Gritt’s title character, a performance artist, searches for her first artistic breakthrough. And yet she’s her own greatest roadblock. Without stable support or network, Gritt flounders repeatedly, from being denied funding for lack of experience to being shut out from adequate rehearsal space. Guttormsen’s film is thus a portrait of a bristling, incessantly seeking intellect that steadily expands into a trenchant observation of what it’s like to crave a modicum of recognition in a milieu relentlessly driven by the notion of sheer staggering genius.

In the film’s opening scene, Gritt is literally in the shadows. She’s in the Big Apple, working as a chaperone to an actress with Down’s Syndrome, Marte (Marte Wexelsen Goksøyr). The subtle yet persistent tension between how Marte sees herself – as a perspicacious performer recognised not for her talent but only for her disability – versus how Gritt sees her (sympathetically, but also as riding the diversity ticket) makes for the film’s overriding arch. After Marte and Gritt return to Oslo, they reunite on reversed terms, with Gritt being helpless and Marte providing some stability. But tellingly, Gritt, in her desperate insularity, doesn’t recognise this reversal – or their affinity as driven women artists.

Birgitte Larsen as Gritt

Rivetingly, nail-bitingly played by Birgitte Larsen, Gritt is subdued yet flinty. Rather than present Gritt as earnestly likeable, Guttormsen pulls no punches on her envy of other artists. In fact, Gritt’s vulnerability and neediness enthral despite her hang-ups. There’s a glory in writing and directing a female character with such stubborn abandon, to the point of abjection, even a brink of madness.

The latter never devolves into a ‘Van Gogh’s ear’ generality. Gritt is not a fuming mad woman – though she will eventually call herself a witch, as a result of her keen interest in rituals. But first she hires herself out as a janitor-cum-coffee-fetcher at the renowned (actual) theatre company, Theater of Cruelty, guided by the director and actor Lars Øyno (playing himself). Gritt’s veneration of Lars borders on idolatry, but her desire to steal some of his creative flame causes her to overstep boundaries. She falls victim to greater forces conspiring against her, or to her own wilful design – that is for viewers to decide.

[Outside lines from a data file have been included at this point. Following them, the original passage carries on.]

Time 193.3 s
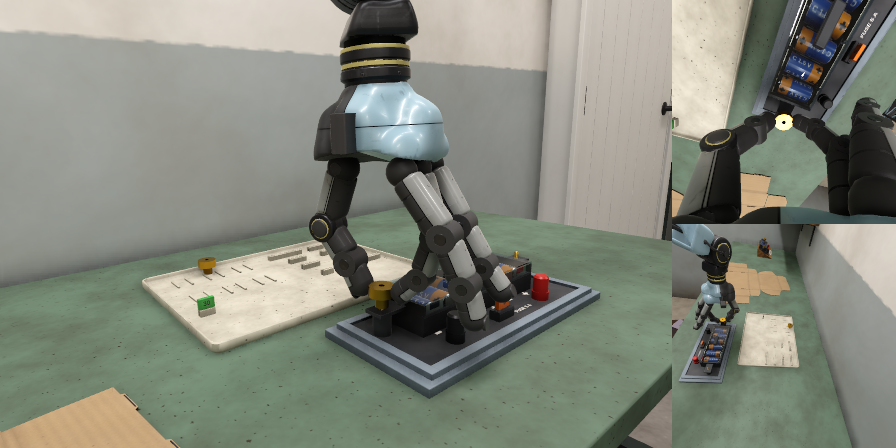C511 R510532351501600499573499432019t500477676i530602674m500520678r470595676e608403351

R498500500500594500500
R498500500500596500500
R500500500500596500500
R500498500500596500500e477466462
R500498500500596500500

While the tightly-wound spectacle of Gritt borrows its ethos from Dogma, it also comes sublimely close to Agnès Varda’s epic tale of feminist desultory wandering Vagabond. Having failed to launch herself as a director – after briefly working on a docu-experience featuring refugees – Gritt ends up living a hermit’s life. In one striking scene, she smears her menstrual blood on her doorpost.

Her abandon of modesty and cleanliness echoes the self-willed abjection of Varda’s film. Gritt’s closing scene, with Gritt emerging from her woodsy confinement to hitchhike, is a direct evocation of Vagabond’s exhilaration (the sheer wonderment of the open road) and peril. In both cases, freedom, artistic or existential, carries enormous risks when pursued with such fearsome determination.

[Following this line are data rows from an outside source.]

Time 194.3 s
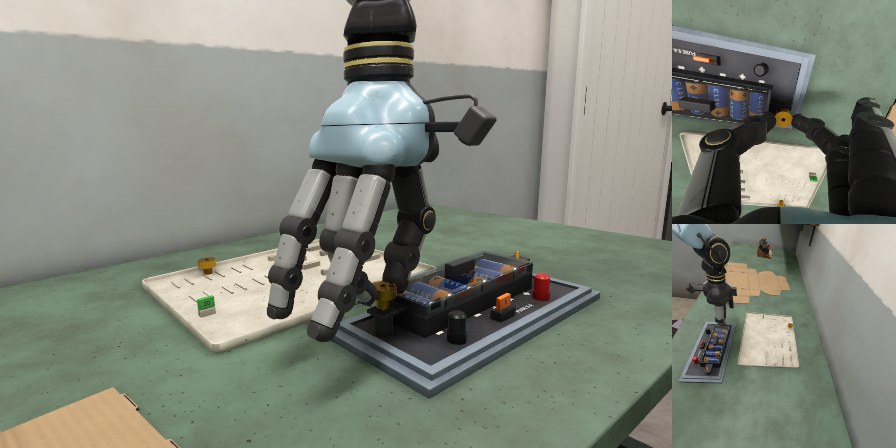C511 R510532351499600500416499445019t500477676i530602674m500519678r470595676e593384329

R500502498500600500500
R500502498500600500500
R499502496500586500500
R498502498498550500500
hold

Guttormsen’s episodic, frenetic directorial approach – with four co-cinematographers led by Patrik Säfström, and with three editors – captures perfectly Gritt’s angst. With the camera tight in key scenes, Larsen’s wan figure and delicately chiseled face fill the frame, conveying the immensity of her desire, but also the danger of it blotting out the world. It blots out Marte, as a possible ally, the refugees whose experience Gritt dramatises, plus the dispassionately altruistic Lars – perhaps even Gritt herself.

In the end, the film’s hurtling energy will be recognisable to anyone who’s had a brush with creative work: there’s the gnawing fear that Gritt may just collapse under the weight of disillusionment, set off by the sheer resilience it takes to pull through it at all.